April 12, 2003

REBOOT:

MATRIX2: Bullet Time was just the beginning. F/x guru John Gaeta reinvents cinematography with The Matrix Reloaded. (Steve Silberman, May 2003, Wired)
I'm sitting in a former naval barracks in Alameda, California, watching the digital assembly of a human face. Bones, teeth, glistening eyes. Layer upon layer. Finally the hair and skin, the creases and tiny scars that make us who we are. The face blinks and breathes. Then it snarls, and my skin crawls.

Agent Smith is back, and he's pissed.

You'll be seeing a lot of Agent Smith this year. Neo's man-in-black nemesis returns on May 15 in The Matrix Reloaded, the continuing story of a young hacker who learns that the apparently real world is an elaborate computer simulation. In November, a second sequel, Matrix Revolutions, will take up where Reloaded's nail-biting climax leaves off.

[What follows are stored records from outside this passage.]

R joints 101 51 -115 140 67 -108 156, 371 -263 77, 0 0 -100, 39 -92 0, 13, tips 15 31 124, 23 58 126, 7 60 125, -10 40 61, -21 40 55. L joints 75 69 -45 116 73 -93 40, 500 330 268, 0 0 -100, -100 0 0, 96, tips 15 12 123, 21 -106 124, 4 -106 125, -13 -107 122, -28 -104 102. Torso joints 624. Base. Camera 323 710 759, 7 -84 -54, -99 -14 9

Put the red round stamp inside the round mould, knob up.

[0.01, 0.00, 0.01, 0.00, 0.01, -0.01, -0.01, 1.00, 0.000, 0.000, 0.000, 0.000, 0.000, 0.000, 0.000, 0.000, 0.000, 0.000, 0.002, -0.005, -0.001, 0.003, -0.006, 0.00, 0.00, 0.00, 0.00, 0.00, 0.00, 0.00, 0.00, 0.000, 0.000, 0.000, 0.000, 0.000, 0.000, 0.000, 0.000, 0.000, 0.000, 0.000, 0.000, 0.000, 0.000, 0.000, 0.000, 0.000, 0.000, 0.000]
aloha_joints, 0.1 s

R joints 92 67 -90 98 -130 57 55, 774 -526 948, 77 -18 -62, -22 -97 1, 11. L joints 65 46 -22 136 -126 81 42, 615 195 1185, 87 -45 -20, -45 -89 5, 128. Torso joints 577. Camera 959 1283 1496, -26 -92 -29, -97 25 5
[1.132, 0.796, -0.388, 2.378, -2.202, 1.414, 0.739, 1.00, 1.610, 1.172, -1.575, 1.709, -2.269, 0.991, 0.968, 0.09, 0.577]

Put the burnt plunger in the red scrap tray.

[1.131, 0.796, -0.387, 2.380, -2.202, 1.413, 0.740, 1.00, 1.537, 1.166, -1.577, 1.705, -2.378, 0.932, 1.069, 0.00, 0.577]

Things have changed since 1999. In the last shot of the original film, Neo, played by ex-slacker Keanu Reeves, flew up out of the frame, demonstrating that his mental abilities had become stronger than the enslaving delusion of the Matrix. Now he's a full-fledged superhero, soaring over the skyline at thousands of miles an hour and making a rescue as trucks collide head-on. The bad news: Agent Smith, played by Hugo Weaving, is a rogue virus in the Matrix, able to multiply himself at will. And the last free human city, Zion, in a cave near the Earth's core, is under attack.

What hasn't changed is the dark, richly nuanced aesthetic of brothers Larry and Andy Wachowski, a pair of Hollywood outsiders who wrote and directed what became the most successful movie in the history of Warner Bros. The Wachowskis had always conceived of Neo's odyssey as a trilogy, but to release both sequels months apart - plus the videogame Enter the Matrix and an anime series called The Animatrix - required a year of intense collaboration, as the scripts, sets, and shot designs all evolved together.

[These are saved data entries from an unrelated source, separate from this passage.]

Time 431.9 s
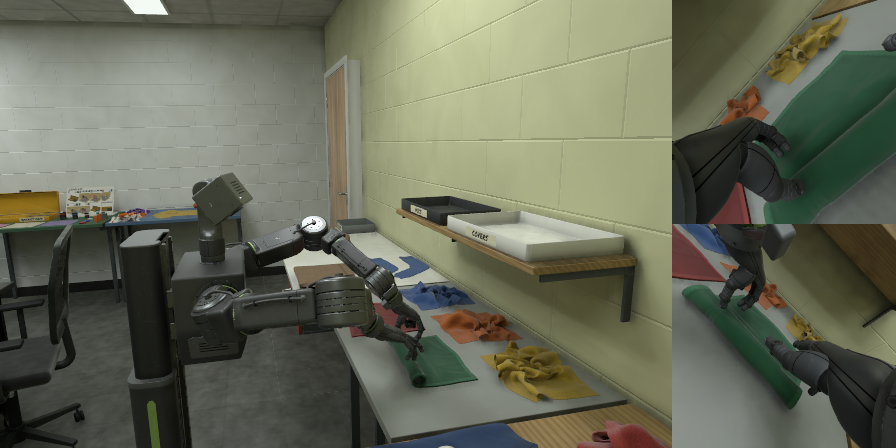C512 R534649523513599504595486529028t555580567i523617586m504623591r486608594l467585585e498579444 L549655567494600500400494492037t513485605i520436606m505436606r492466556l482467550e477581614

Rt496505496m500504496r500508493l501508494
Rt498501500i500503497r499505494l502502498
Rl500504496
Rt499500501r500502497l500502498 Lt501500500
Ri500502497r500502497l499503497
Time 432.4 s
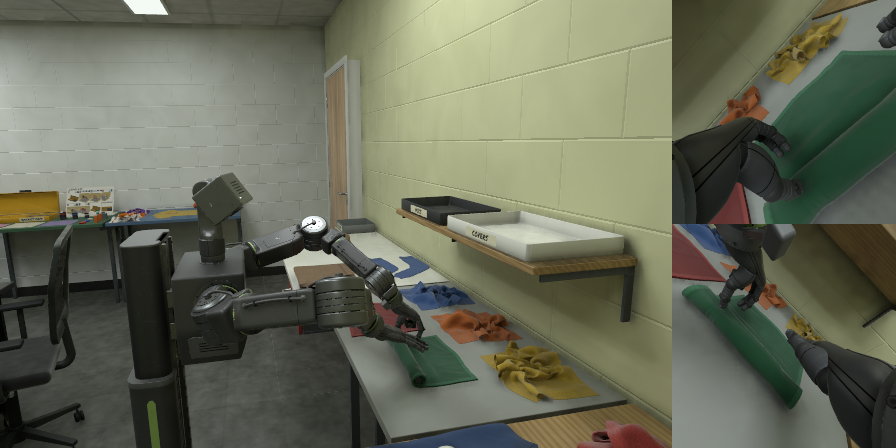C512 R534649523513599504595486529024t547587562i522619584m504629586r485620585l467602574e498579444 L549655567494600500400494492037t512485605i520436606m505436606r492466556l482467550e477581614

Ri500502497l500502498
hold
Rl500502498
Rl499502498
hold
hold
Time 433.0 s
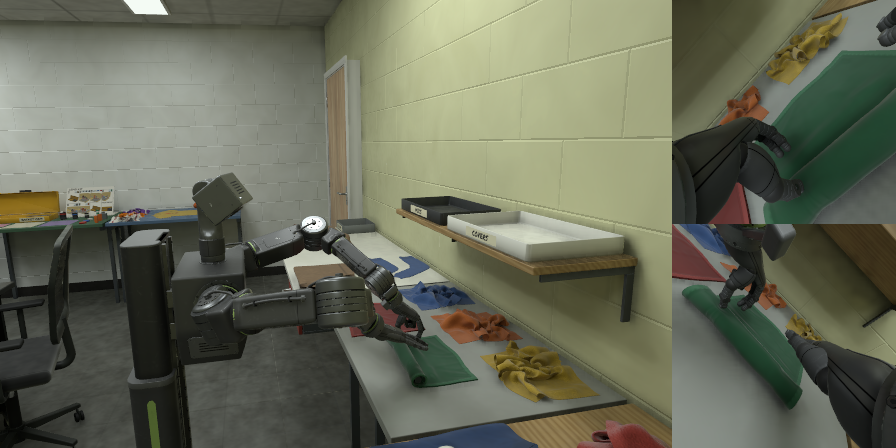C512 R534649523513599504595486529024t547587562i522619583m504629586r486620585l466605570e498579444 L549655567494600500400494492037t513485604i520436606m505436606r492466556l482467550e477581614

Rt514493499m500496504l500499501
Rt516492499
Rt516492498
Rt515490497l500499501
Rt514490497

The Matrix raised the bar for action films by introducing new levels of realism into stunt work and visual effects. For Reloaded and Revolutions, the Wachowskis dreamed up action sequences that were so over-the-top they would require their special-effects supervisor, John Gaeta, to reinvent cinematography itself.


It's been strange to have three different film cycles going that you're actually anxious for the next entry in--Matrix, Lord of the Rings, Harry Potter. It would seem germane that all three tap into fundamental Western themes and come at a time when we're anxious to recall those themes, to better comprehend what is at risk in our struggles with Islamicism and European nihilism. Posted by Orrin Judd at April 12, 2003 7:34 AM
Comments

Actually, it doesn't seem the least little bit german to me.

Posted by: David Cohen at April 12, 2003 10:31 AM

The Harry Potter movies are crap.



I could make better entertainment by reading the book out loud and using hand puppets.

Posted by: M Ali Choudhury at April 12, 2003 2:07 PM

The firefight in the lobby of the office building in The Matrix can only be described as beautiful violence.



I don't know of any other film images of utter destruction being delivered to the viewers in what can only be called choreography.

Posted by: John J. Coupal at April 12, 2003 3:55 PM

Ali:



Got kids?

Posted by: oj at April 12, 2003 4:01 PM

Coupal: Check out Equilibrium if you're a fan of beautiful violence.



oj: Movies like Spy Kids and The Iron Giant are a lot better than that Columbus dreck.

Posted by: M Ali Choudhury at April 12, 2003 4:38 PM

Iron Giant was fine, despite its risible disarmament theme. SpyKids 1 & 2 were both okay. Harry Potter lights kids up.

Posted by: oj at April 12, 2003 7:22 PM

I thought Iron Giant was more about free will and self-sacrifice than anything else.



I suppose my taste would vary a lot from present-day kids but then I was watching Commando when I was 7.